[102]Blount’s Fragmenta Antiquitatis. Ed. Beckwith, p. 80, 1815. Testa de Nevill, p. 235 a (118). We know, however, that our forefathers, long before this, possessed beds, or rather cots, hung round with rich embroidered canopies. For their general love, too, of comfort and personal ornament and dress, we need go no further than to Chaucer’s description of “Richesse,” in his Romaunt of the Rose. Englishmen, however, were still then, as now, ever ready to lead a rough life if necessary, and to make their toil their pleasure.

[103]In that portion of it which comes under the title of “In Forestâ et circa eam.” See chap. iii. [p. 31].

[104]All over England did the church towers serve as landmarks, alike in the fen and forest districts. Lincolnshire and Yorkshire can show plenty of such steeples. At St. Michael’s at York, to this hour, I believe, at six every morning, is rung the bell whose sound used to guide the traveller through the great forest of Galtres; whilst at All Saints, in the Pavement, in the same city, is shown the lantern, which every night used to serve as a beacon.

[105]The following measurements may have some interest, and can be compared with those of the oaks and beeches in the Forest, given in chap. ii. [p. 16], foot-note:—Circumference of the oak, twenty-two feet eight inches.

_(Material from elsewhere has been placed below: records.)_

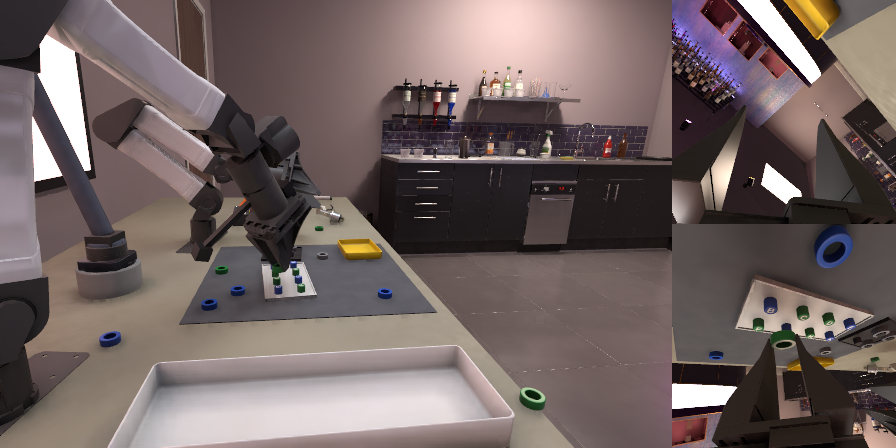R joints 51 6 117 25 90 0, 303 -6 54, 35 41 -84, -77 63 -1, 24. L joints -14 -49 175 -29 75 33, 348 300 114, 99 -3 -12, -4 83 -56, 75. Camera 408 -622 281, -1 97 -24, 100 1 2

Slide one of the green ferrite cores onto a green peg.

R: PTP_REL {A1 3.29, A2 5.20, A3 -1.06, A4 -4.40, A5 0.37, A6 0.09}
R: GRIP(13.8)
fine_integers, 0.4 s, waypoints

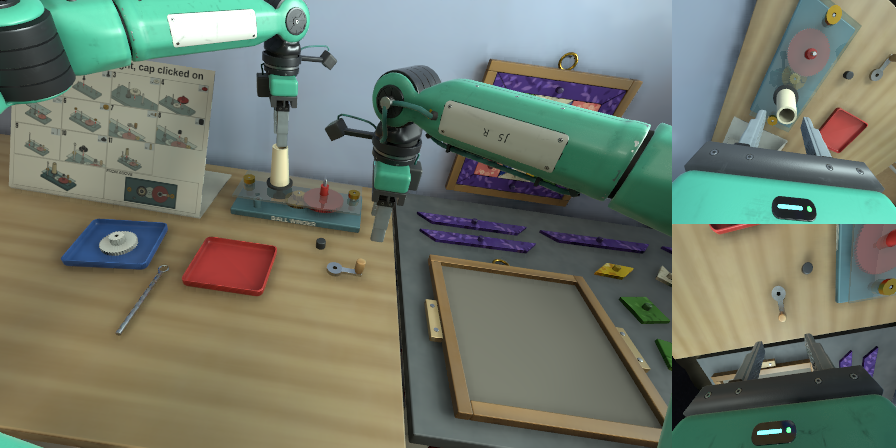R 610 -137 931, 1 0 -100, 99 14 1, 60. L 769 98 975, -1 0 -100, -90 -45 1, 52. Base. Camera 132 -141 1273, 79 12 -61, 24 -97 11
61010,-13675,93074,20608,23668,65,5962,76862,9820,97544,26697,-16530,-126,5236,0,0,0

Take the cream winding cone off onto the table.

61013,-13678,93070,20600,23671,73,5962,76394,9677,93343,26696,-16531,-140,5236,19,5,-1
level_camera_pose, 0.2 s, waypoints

Yew, seventeen feet. An enormous yew, completely hollow, however, stands in Breamore churchyard, measuring twenty-three feet four inches. There are certainly no yews in the Forest so large as these; and their evidence would further show that at all events the Conqueror did not destroy the churchyards. As here, too, there remains some Norman work in the doorway of Breamore church.

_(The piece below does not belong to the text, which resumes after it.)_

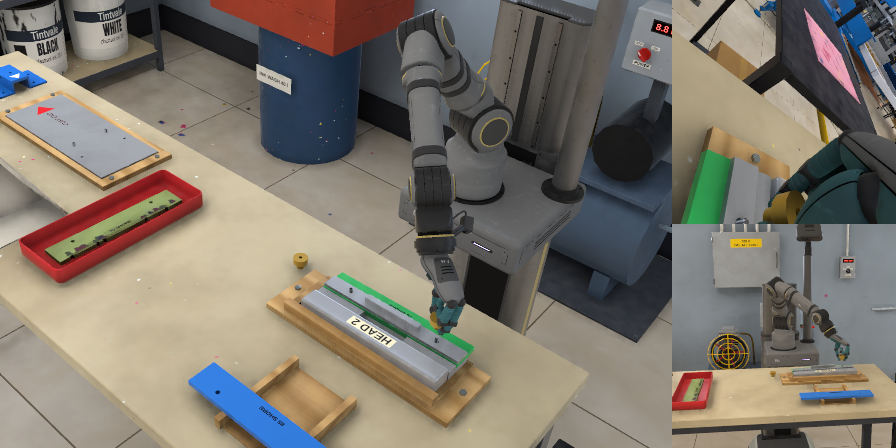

[106]For some account of these barrows, see [chapter xvii.]

[107]The word is from the French merise. At Wood Green, in the northern part of the Forest, a “merry fair” of these half-wild cherries is held once a week during the season, probably similar to that of which Gower sung.

[108]An objection, that the lime-tree was not known so early in England, has been taken to this derivation. This is certainly a mistake. In that fine song of the Battle of Brunanburh, we find—

“Bordweal clufan

Heowan heaþolinde

Hamora lafan.”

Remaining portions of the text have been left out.